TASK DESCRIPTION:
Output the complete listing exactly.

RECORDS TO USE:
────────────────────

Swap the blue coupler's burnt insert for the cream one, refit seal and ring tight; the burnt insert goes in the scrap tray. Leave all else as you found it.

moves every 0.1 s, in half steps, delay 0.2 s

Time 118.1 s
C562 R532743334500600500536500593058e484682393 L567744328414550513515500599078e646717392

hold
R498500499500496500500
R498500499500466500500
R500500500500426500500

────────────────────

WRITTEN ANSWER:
Swap the blue coupler's burnt insert for the cream one, refit seal and ring tight; the burnt insert goes in the scrap tray. Leave all else as you found it.

moves every 0.1 s, in half steps, delay 0.2 s

Time 118.1 s
C562 R532743334500600500536500593058e484682393 L567744328414550513515500599078e646717392

hold
R498500499500496500500
R498500499500466500500
R500500500500426500500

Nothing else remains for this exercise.